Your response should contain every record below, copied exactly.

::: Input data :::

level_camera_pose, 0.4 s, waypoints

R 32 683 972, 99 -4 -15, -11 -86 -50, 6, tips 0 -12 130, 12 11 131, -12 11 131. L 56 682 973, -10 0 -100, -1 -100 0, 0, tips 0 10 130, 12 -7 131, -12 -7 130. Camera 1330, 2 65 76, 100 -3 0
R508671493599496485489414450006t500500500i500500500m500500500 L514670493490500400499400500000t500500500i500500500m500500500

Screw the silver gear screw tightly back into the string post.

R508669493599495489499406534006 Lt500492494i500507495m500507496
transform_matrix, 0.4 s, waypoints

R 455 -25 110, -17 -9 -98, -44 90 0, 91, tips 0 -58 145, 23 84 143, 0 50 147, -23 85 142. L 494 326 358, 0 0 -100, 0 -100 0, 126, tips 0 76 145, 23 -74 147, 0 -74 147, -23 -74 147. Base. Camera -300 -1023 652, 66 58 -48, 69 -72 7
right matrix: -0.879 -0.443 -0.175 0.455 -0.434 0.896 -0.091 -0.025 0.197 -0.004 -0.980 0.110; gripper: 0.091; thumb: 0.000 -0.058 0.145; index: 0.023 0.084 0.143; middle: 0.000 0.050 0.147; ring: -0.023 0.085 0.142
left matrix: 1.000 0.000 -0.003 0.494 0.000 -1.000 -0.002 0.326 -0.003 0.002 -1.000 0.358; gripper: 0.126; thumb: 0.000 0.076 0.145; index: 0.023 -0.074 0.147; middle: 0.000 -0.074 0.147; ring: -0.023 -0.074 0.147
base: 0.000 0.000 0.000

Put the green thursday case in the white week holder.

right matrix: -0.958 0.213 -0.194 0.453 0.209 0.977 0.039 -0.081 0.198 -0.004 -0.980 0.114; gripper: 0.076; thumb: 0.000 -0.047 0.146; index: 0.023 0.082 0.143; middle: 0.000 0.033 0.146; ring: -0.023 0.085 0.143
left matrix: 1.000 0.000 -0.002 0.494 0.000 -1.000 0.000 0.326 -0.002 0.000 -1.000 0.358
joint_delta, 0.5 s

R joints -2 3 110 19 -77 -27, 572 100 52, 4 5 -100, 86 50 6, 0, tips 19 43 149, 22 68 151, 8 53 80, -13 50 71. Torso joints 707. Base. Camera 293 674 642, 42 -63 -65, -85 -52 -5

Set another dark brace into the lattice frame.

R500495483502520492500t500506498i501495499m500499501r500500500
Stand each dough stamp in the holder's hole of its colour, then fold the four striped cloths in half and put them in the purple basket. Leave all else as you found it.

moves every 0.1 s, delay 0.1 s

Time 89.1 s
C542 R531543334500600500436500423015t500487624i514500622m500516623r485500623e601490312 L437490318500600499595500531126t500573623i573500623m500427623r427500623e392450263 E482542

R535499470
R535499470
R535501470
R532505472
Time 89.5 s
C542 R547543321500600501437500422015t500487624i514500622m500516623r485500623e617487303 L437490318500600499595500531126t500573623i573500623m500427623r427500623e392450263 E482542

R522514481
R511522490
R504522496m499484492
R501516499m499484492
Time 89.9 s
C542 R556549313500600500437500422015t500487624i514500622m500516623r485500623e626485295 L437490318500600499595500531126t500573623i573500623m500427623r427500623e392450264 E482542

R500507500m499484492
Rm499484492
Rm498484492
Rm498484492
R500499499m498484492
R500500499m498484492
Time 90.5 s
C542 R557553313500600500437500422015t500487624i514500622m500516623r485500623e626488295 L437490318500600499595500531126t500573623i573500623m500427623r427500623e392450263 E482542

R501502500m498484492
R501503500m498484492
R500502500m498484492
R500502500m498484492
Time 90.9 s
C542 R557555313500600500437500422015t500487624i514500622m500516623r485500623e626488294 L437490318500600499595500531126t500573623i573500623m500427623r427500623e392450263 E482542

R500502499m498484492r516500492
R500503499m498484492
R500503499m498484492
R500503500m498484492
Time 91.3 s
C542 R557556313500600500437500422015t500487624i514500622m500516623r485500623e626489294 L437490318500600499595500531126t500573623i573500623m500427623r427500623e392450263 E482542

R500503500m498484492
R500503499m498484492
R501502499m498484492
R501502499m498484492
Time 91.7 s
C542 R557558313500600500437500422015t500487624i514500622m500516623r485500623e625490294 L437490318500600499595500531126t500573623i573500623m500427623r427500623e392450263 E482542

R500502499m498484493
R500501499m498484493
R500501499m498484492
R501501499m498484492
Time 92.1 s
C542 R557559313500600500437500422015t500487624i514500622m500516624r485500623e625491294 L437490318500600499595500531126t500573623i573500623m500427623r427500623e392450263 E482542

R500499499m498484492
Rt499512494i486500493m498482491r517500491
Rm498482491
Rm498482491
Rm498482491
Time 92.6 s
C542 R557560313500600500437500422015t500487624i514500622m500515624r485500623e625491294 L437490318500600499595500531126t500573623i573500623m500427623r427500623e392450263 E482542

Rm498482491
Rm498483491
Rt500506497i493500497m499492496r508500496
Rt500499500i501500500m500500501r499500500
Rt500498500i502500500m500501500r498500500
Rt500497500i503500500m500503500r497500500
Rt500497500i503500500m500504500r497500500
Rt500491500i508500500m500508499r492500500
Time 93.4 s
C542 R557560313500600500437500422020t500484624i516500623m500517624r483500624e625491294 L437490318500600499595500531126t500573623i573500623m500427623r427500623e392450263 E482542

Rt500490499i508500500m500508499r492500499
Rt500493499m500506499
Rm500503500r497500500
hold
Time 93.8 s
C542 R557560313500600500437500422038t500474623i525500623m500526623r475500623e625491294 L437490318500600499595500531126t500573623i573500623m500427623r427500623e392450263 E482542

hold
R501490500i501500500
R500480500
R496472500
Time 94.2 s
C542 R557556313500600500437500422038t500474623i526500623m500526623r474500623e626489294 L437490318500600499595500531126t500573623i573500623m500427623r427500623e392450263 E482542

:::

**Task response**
level_camera_pose, 0.4 s, waypoints

R 32 683 972, 99 -4 -15, -11 -86 -50, 6, tips 0 -12 130, 12 11 131, -12 11 131. L 56 682 973, -10 0 -100, -1 -100 0, 0, tips 0 10 130, 12 -7 131, -12 -7 130. Camera 1330, 2 65 76, 100 -3 0
R508671493599496485489414450006t500500500i500500500m500500500 L514670493490500400499400500000t500500500i500500500m500500500

Screw the silver gear screw tightly back into the string post.

R508669493599495489499406534006 Lt500492494i500507495m500507496
transform_matrix, 0.4 s, waypoints

R 455 -25 110, -17 -9 -98, -44 90 0, 91, tips 0 -58 145, 23 84 143, 0 50 147, -23 85 142. L 494 326 358, 0 0 -100, 0 -100 0, 126, tips 0 76 145, 23 -74 147, 0 -74 147, -23 -74 147. Base. Camera -300 -1023 652, 66 58 -48, 69 -72 7
right matrix: -0.879 -0.443 -0.175 0.455 -0.434 0.896 -0.091 -0.025 0.197 -0.004 -0.980 0.110; gripper: 0.091; thumb: 0.000 -0.058 0.145; index: 0.023 0.084 0.143; middle: 0.000 0.050 0.147; ring: -0.023 0.085 0.142
left matrix: 1.000 0.000 -0.003 0.494 0.000 -1.000 -0.002 0.326 -0.003 0.002 -1.000 0.358; gripper: 0.126; thumb: 0.000 0.076 0.145; index: 0.023 -0.074 0.147; middle: 0.000 -0.074 0.147; ring: -0.023 -0.074 0.147
base: 0.000 0.000 0.000

Put the green thursday case in the white week holder.

right matrix: -0.958 0.213 -0.194 0.453 0.209 0.977 0.039 -0.081 0.198 -0.004 -0.980 0.114; gripper: 0.076; thumb: 0.000 -0.047 0.146; index: 0.023 0.082 0.143; middle: 0.000 0.033 0.146; ring: -0.023 0.085 0.143
left matrix: 1.000 0.000 -0.002 0.494 0.000 -1.000 0.000 0.326 -0.002 0.000 -1.000 0.358
joint_delta, 0.5 s

R joints -2 3 110 19 -77 -27, 572 100 52, 4 5 -100, 86 50 6, 0, tips 19 43 149, 22 68 151, 8 53 80, -13 50 71. Torso joints 707. Base. Camera 293 674 642, 42 -63 -65, -85 -52 -5

Set another dark brace into the lattice frame.

R500495483502520492500t500506498i501495499m500499501r500500500
Stand each dough stamp in the holder's hole of its colour, then fold the four striped cloths in half and put them in the purple basket. Leave all else as you found it.

moves every 0.1 s, delay 0.1 s

Time 89.1 s
C542 R531543334500600500436500423015t500487624i514500622m500516623r485500623e601490312 L437490318500600499595500531126t500573623i573500623m500427623r427500623e392450263 E482542

R535499470
R535499470
R535501470
R532505472
Time 89.5 s
C542 R547543321500600501437500422015t500487624i514500622m500516623r485500623e617487303 L437490318500600499595500531126t500573623i573500623m500427623r427500623e392450263 E482542

R522514481
R511522490
R504522496m499484492
R501516499m499484492
Time 89.9 s
C542 R556549313500600500437500422015t500487624i514500622m500516623r485500623e626485295 L437490318500600499595500531126t500573623i573500623m500427623r427500623e392450264 E482542

R500507500m499484492
Rm499484492
Rm498484492
Rm498484492
R500499499m498484492
R500500499m498484492
Time 90.5 s
C542 R557553313500600500437500422015t500487624i514500622m500516623r485500623e626488295 L437490318500600499595500531126t500573623i573500623m500427623r427500623e392450263 E482542

R501502500m498484492
R501503500m498484492
R500502500m498484492
R500502500m498484492
Time 90.9 s
C542 R557555313500600500437500422015t500487624i514500622m500516623r485500623e626488294 L437490318500600499595500531126t500573623i573500623m500427623r427500623e392450263 E482542

R500502499m498484492r516500492
R500503499m498484492
R500503499m498484492
R500503500m498484492
Time 91.3 s
C542 R557556313500600500437500422015t500487624i514500622m500516623r485500623e626489294 L437490318500600499595500531126t500573623i573500623m500427623r427500623e392450263 E482542

R500503500m498484492
R500503499m498484492
R501502499m498484492
R501502499m498484492
Time 91.7 s
C542 R557558313500600500437500422015t500487624i514500622m500516623r485500623e625490294 L437490318500600499595500531126t500573623i573500623m500427623r427500623e392450263 E482542

R500502499m498484493
R500501499m498484493
R500501499m498484492
R501501499m498484492
Time 92.1 s
C542 R557559313500600500437500422015t500487624i514500622m500516624r485500623e625491294 L437490318500600499595500531126t500573623i573500623m500427623r427500623e392450263 E482542

R500499499m498484492
Rt499512494i486500493m498482491r517500491
Rm498482491
Rm498482491
Rm498482491
Time 92.6 s
C542 R557560313500600500437500422015t500487624i514500622m500515624r485500623e625491294 L437490318500600499595500531126t500573623i573500623m500427623r427500623e392450263 E482542

Rm498482491
Rm498483491
Rt500506497i493500497m499492496r508500496
Rt500499500i501500500m500500501r499500500
Rt500498500i502500500m500501500r498500500
Rt500497500i503500500m500503500r497500500
Rt500497500i503500500m500504500r497500500
Rt500491500i508500500m500508499r492500500
Time 93.4 s
C542 R557560313500600500437500422020t500484624i516500623m500517624r483500624e625491294 L437490318500600499595500531126t500573623i573500623m500427623r427500623e392450263 E482542

Rt500490499i508500500m500508499r492500499
Rt500493499m500506499
Rm500503500r497500500
hold
Time 93.8 s
C542 R557560313500600500437500422038t500474623i525500623m500526623r475500623e625491294 L437490318500600499595500531126t500573623i573500623m500427623r427500623e392450263 E482542

hold
R501490500i501500500
R500480500
R496472500
Time 94.2 s
C542 R557556313500600500437500422038t500474623i526500623m500526623r474500623e626489294 L437490318500600499595500531126t500573623i573500623m500427623r427500623e392450263 E482542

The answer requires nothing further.